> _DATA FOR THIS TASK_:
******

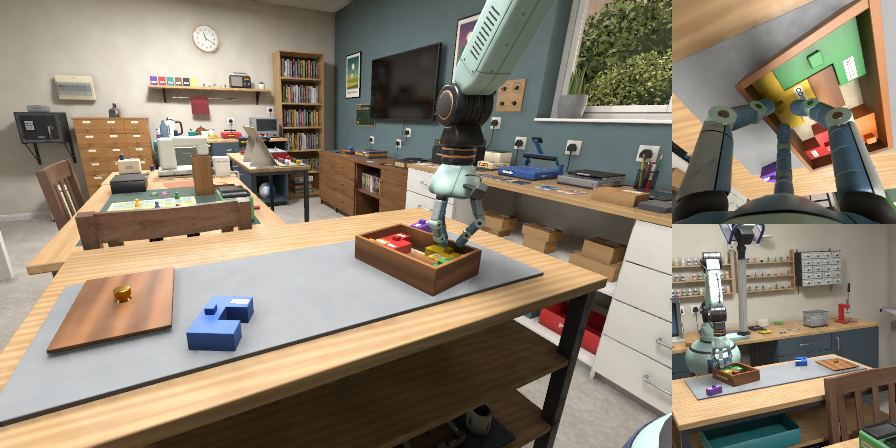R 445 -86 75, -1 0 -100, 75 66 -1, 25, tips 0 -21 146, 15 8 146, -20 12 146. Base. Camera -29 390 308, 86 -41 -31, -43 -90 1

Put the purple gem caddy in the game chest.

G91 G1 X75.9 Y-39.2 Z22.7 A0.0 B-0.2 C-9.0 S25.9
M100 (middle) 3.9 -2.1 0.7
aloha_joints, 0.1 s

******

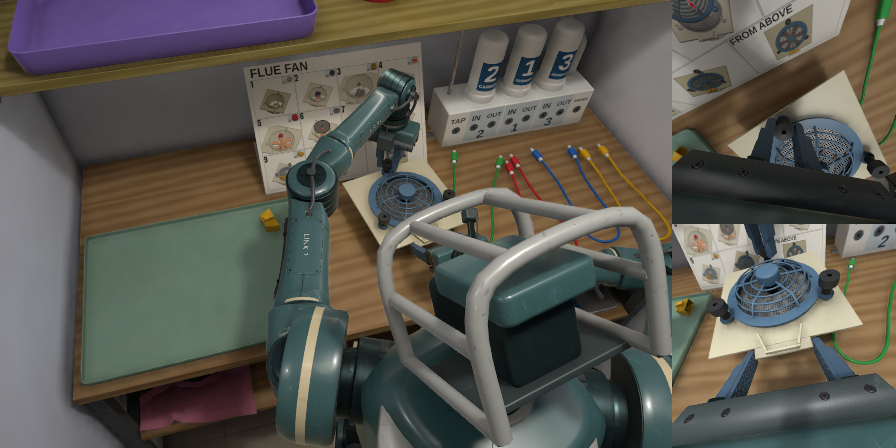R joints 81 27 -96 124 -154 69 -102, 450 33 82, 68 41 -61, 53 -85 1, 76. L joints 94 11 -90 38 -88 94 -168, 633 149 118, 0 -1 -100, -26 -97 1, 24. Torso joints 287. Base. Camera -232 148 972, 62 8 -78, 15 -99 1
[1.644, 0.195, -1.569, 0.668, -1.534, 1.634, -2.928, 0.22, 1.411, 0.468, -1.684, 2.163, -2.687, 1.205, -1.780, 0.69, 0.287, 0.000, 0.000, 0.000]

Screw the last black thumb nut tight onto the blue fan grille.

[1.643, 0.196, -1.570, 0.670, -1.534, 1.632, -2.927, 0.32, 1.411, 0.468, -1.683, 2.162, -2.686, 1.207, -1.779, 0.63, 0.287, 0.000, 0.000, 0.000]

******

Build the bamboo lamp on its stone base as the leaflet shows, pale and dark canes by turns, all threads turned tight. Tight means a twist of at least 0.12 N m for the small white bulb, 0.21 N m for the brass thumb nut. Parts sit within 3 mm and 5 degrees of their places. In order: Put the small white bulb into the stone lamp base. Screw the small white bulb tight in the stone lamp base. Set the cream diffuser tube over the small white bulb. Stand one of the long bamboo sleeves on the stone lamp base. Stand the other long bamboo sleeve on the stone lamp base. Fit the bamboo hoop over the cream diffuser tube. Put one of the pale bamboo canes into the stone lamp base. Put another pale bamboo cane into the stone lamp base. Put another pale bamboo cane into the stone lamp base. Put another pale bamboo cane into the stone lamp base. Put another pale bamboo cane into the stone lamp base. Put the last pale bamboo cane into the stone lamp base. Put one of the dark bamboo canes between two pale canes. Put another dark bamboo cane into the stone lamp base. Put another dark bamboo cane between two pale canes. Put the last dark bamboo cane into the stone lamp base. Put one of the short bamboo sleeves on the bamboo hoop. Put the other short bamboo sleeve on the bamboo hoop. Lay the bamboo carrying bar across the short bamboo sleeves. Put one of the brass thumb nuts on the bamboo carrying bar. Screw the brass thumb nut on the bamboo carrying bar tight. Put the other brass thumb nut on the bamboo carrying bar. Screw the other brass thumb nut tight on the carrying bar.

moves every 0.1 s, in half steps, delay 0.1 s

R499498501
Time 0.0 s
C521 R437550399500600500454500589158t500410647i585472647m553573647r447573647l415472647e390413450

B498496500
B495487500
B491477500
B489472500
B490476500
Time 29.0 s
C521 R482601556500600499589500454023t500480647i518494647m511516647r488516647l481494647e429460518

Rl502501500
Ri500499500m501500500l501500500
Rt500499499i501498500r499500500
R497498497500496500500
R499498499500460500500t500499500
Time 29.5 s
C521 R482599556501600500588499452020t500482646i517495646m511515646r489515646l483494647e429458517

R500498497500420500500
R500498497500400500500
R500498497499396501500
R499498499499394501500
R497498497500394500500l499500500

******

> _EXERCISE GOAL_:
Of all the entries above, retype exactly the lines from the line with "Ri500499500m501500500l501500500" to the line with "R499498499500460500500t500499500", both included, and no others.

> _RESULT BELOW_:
Ri500499500m501500500l501500500
Rt500499499i501498500r499500500
R497498497500496500500
R499498499500460500500t500499500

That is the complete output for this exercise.